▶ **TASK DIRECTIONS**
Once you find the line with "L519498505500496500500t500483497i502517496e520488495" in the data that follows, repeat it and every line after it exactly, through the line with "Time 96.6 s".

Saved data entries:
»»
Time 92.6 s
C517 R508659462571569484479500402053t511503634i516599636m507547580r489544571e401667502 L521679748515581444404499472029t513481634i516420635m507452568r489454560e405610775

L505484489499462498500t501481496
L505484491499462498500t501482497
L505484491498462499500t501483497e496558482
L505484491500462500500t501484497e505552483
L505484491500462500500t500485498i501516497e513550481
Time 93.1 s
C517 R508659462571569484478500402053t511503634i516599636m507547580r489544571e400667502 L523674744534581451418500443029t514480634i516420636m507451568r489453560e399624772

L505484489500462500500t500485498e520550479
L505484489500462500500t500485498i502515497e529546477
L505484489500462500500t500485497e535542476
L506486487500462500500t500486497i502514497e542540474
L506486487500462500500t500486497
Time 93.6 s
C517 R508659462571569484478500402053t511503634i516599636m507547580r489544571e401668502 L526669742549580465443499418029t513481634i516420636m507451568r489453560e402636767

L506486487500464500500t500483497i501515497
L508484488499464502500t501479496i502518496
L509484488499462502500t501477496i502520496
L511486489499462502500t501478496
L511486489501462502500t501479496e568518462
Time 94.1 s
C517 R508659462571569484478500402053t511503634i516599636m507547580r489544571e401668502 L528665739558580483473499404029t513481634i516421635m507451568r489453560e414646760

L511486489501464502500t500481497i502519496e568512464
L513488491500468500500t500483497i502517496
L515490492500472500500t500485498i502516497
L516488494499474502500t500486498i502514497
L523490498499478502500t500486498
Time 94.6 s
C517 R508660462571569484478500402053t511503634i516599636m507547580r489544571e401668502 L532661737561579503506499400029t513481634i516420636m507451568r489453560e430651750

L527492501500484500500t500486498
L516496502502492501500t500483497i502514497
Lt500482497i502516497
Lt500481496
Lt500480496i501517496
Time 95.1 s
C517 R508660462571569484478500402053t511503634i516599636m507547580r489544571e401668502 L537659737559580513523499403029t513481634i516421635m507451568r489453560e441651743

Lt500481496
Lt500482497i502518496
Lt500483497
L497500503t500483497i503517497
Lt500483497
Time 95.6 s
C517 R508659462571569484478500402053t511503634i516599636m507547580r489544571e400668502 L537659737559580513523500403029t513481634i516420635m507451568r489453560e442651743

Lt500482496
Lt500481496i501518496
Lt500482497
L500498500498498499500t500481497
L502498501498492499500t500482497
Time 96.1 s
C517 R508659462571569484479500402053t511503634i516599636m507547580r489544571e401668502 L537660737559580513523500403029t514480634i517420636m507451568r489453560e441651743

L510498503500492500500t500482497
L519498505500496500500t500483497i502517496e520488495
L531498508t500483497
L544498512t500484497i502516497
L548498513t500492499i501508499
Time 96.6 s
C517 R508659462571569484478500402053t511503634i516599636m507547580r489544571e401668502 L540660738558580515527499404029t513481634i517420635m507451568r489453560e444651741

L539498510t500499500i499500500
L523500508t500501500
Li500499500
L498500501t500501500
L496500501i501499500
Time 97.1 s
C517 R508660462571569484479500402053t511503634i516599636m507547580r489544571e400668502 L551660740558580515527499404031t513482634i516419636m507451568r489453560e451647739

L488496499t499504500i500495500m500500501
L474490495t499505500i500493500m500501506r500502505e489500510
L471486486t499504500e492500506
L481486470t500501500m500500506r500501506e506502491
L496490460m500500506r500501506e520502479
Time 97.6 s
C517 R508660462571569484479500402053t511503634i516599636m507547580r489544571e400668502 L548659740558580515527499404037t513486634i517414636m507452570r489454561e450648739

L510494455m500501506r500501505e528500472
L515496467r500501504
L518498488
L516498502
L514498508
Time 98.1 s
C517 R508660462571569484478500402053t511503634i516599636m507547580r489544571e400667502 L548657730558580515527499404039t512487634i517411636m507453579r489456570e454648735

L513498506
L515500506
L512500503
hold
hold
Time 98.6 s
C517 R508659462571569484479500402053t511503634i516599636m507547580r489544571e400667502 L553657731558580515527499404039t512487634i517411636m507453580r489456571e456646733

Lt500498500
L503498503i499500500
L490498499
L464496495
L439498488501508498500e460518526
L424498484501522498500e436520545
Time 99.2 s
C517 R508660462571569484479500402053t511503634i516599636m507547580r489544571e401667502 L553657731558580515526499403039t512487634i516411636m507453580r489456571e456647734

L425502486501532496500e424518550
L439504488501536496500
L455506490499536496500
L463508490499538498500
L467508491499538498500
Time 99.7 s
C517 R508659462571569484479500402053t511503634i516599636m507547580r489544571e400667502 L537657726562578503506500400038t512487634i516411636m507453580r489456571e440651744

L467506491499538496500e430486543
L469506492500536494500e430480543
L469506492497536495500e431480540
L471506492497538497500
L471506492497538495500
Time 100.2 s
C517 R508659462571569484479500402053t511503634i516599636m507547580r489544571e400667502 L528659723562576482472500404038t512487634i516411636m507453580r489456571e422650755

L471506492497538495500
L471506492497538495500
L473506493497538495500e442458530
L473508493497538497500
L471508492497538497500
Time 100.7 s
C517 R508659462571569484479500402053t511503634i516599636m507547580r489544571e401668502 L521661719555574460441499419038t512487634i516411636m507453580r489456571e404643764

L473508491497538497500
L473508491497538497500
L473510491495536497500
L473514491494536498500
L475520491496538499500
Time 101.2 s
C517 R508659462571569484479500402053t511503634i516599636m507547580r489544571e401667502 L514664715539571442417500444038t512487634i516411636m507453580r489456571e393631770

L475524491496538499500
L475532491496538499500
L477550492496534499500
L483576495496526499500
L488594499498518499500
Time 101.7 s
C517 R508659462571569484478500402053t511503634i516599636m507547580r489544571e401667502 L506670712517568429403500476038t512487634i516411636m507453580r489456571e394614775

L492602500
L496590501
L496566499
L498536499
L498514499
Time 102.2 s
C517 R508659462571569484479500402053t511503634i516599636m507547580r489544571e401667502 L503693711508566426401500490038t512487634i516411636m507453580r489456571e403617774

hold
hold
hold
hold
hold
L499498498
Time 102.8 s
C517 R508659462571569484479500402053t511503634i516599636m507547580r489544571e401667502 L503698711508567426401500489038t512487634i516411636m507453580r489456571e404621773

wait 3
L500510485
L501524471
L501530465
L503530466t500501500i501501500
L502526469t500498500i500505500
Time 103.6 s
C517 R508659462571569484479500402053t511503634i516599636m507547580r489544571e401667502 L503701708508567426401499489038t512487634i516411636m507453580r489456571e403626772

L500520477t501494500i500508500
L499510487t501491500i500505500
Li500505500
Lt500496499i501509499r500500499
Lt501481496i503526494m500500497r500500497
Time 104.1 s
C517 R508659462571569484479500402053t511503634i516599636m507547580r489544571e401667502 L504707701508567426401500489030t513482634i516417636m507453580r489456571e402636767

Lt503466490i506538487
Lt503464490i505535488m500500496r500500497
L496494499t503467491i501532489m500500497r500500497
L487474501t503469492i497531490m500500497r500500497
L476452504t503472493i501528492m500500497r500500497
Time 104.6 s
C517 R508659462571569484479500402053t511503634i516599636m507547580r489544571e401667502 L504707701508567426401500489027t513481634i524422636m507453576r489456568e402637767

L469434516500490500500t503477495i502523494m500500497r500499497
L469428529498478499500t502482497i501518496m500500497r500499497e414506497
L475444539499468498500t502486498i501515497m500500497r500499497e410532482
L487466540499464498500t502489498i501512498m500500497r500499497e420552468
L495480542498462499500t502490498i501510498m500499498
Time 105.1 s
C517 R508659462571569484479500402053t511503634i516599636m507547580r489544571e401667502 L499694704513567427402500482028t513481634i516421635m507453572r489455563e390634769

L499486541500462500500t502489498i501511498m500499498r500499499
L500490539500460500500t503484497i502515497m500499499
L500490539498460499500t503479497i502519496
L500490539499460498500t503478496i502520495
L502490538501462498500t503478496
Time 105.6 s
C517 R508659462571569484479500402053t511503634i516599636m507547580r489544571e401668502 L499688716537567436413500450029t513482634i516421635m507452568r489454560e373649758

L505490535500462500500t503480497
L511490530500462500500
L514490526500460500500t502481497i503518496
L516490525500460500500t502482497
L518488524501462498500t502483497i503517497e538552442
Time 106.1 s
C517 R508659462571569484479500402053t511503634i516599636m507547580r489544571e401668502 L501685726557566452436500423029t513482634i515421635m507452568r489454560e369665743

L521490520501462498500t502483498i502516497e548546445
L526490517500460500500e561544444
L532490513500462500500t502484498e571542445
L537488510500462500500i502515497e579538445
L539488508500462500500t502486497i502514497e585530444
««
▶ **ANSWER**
L519498505500496500500t500483497i502517496e520488495
L531498508t500483497
L544498512t500484497i502516497
L548498513t500492499i501508499
Time 96.6 s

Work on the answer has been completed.